Auch wenn die Beobachtung und das Studium von Infusorien durch Laien für Ehrenberg durchaus eine Rolle spielte, stellen seine 1838 erschienenen Infusionsthierchen als vollkommene Organismen alles andere als Amateurforschung dar. Denn das Vorwort enthält zwar Instruktionen, um eine „gar nicht lästige, sogar zierliche Menagerie“ von Infusorien aus Gewässern zu sammeln, im Glas zu halten und zu bestaunen, doch handelt es sich im Wesentlichen um einen voluminösen Atlas, dessen Benennungen und Beschreibungen mikroskopischer Lebensformen, verbunden mit detaillierten Farbtafeln, den Mikrokosmos mit den Mitteln der damaligen Lichtmikroskopie taxonomisch erschlossen (Ehrenberg 1838, Vorwort S. XVI; Abb. 1).

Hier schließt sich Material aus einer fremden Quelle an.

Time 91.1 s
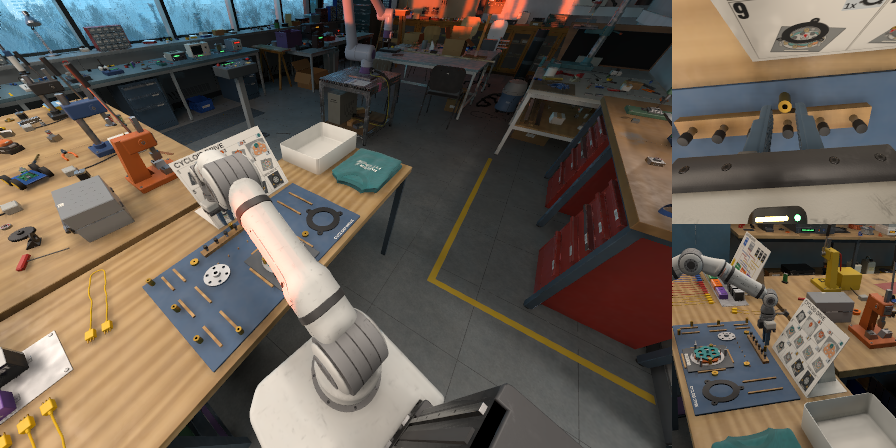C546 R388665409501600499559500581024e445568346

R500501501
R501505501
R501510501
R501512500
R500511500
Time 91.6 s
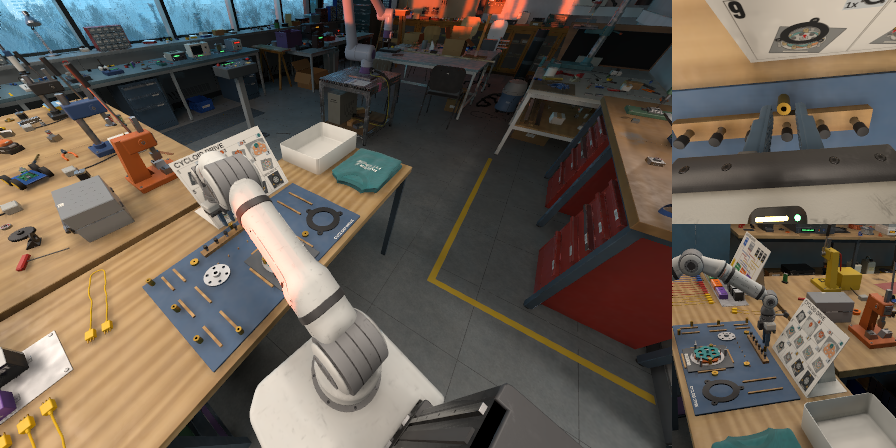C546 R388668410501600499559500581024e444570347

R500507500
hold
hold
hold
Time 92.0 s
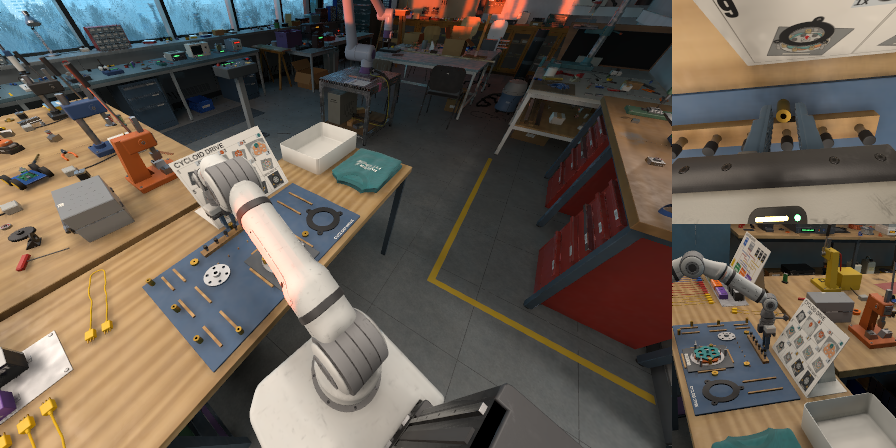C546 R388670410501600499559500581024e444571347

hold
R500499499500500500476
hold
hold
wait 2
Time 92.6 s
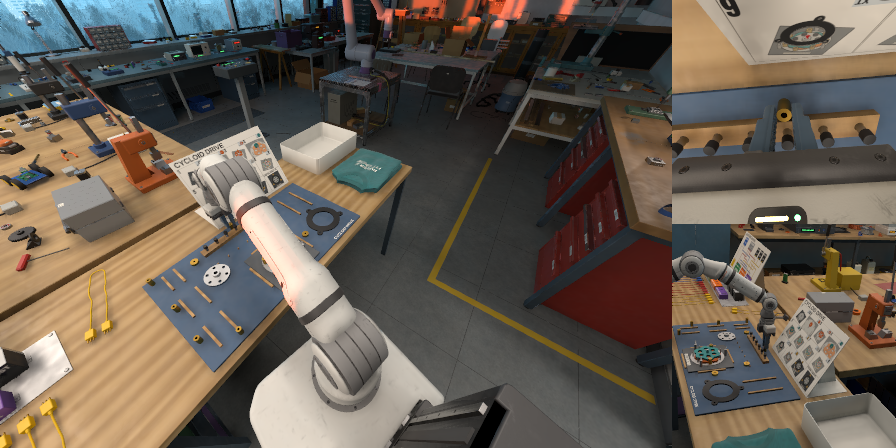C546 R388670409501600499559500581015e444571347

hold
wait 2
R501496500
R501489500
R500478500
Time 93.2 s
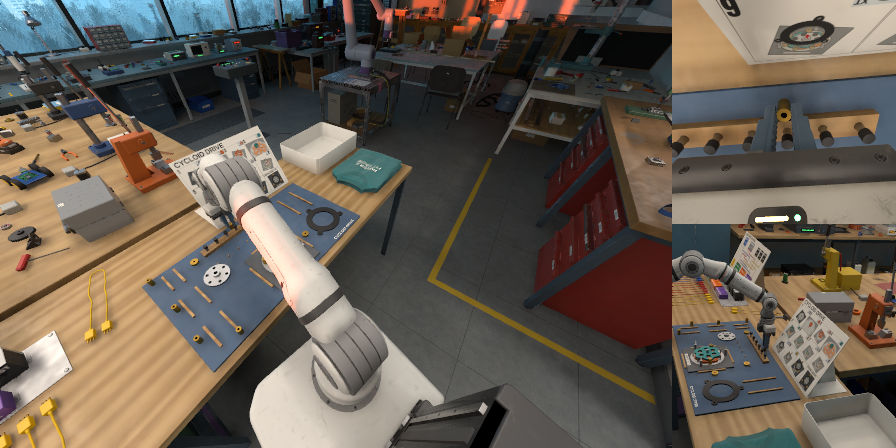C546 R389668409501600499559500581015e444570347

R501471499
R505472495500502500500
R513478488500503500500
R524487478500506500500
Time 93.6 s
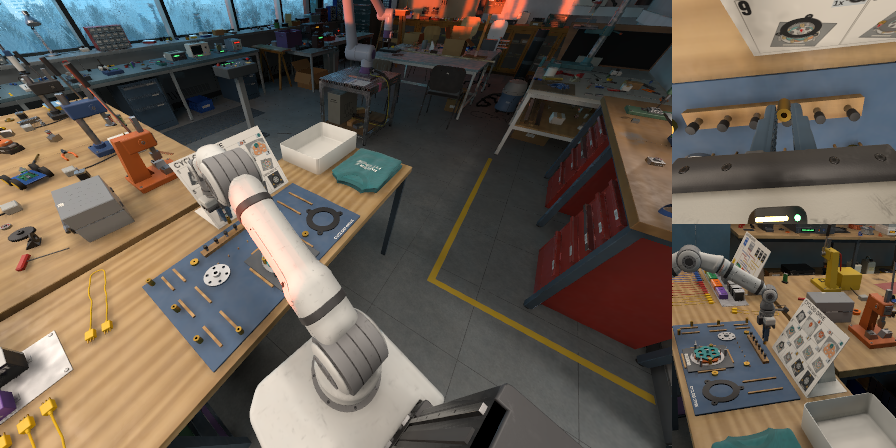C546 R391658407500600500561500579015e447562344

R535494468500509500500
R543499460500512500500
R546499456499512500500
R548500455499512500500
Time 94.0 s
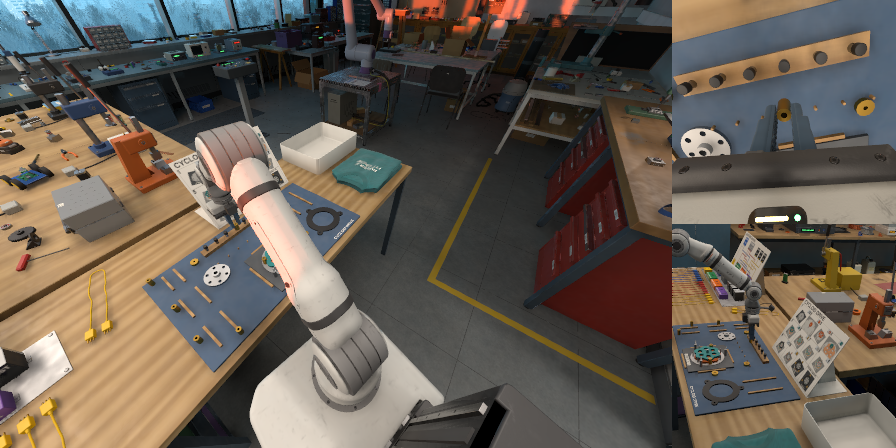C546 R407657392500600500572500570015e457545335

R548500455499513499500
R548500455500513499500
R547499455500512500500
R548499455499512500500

Abb. 1: Titelseite und Kulturanleitung aus C. G. Ehrenberg, Die Infusionsthierchen als vollkommene Organismen: Ein Blick in das tiefere organische Leben der Natur, Leipzig 1838.

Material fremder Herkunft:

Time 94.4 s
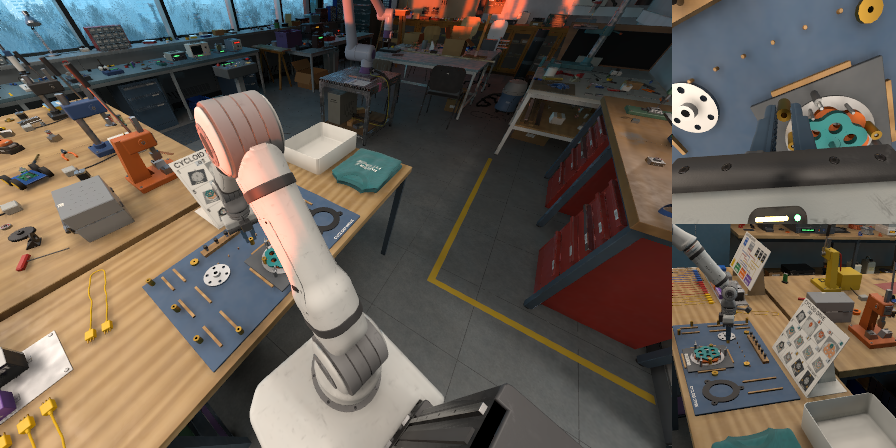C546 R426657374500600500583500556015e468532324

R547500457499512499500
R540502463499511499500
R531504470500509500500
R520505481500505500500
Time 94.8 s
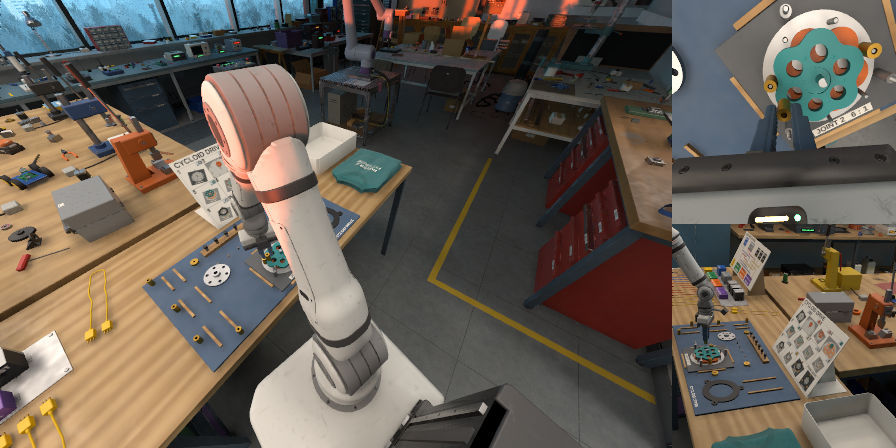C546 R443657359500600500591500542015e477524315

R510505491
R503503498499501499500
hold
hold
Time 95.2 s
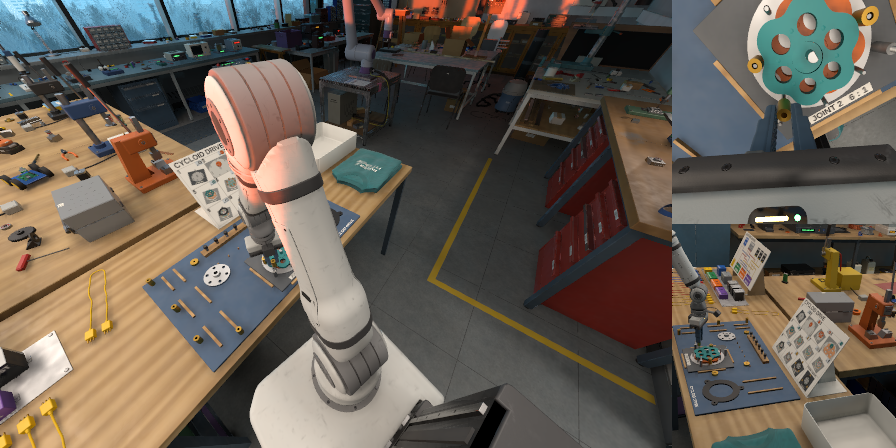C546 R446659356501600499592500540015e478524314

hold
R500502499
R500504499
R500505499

So enthalten die Infusionsthierchen aus Heuaufgüssen bekannte Vertreter eukaryotischer Einzeller (Protisten) wie das Pantoffeltierchen Paramecium oder die Amöbe Proteus; zudem finden sich die Namen von Lebewesen, die heute den prokaryotischen Bakterien zugerechnet werden wie die Gattungen Monas oder Vibrio (Abb. 2). Wenn dazu noch Algen treten, ist klar, dass die Infusorien quer zu taxonomischen Kategorien der gegenwärtigen Lebenswissenschaften liegen – die Genauigkeit von Ehrenbergs Zeichnungen und den darin visualisierten Strukturen bleiben allerdings von Wert auch für heutige Biologen (vgl. Churchill 1989, Jahn 1995).

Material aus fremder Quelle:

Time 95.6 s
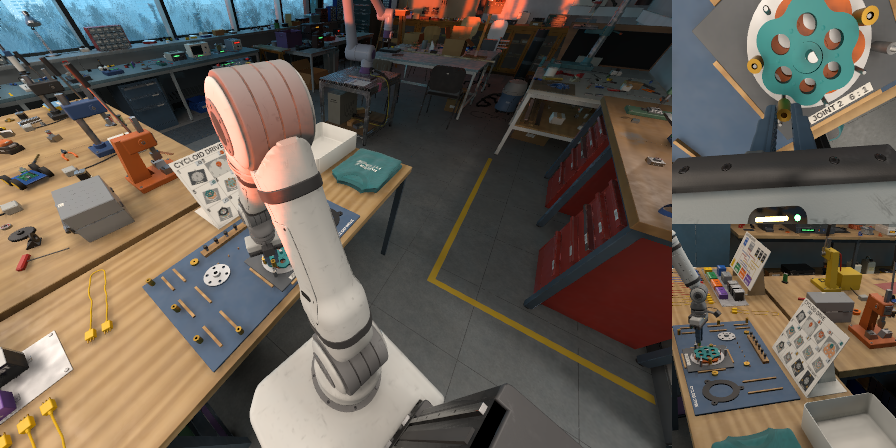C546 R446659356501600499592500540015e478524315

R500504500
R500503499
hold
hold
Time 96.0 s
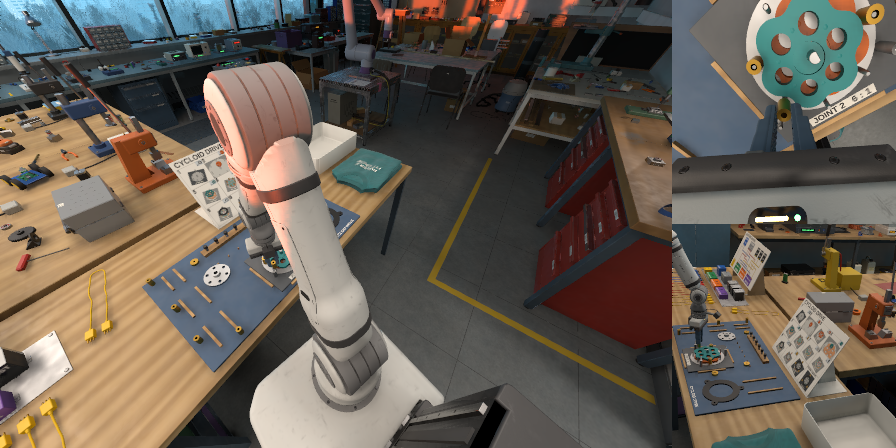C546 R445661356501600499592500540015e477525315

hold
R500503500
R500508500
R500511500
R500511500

Abb. 2: Mikroorganismen aus einem Tafelband zu den Infusionsthierchen. Dargestellt sind u.a. die später unter die prokaryotischen Bakterien gefassten Gattungen Bacterium, Vibrio, Spirochaeta und Spirillium sowie die vermutlich eukaryotischen Algen zuzurechnenden Gattungen Spirodiscus und Closterium. Aus: C. G. Ehrenberg, Atlas von vier und sechzig Kupfertafeln zu Christian Gottfried Ehrenberg über Infusionsthierchen, Leipzig 1838.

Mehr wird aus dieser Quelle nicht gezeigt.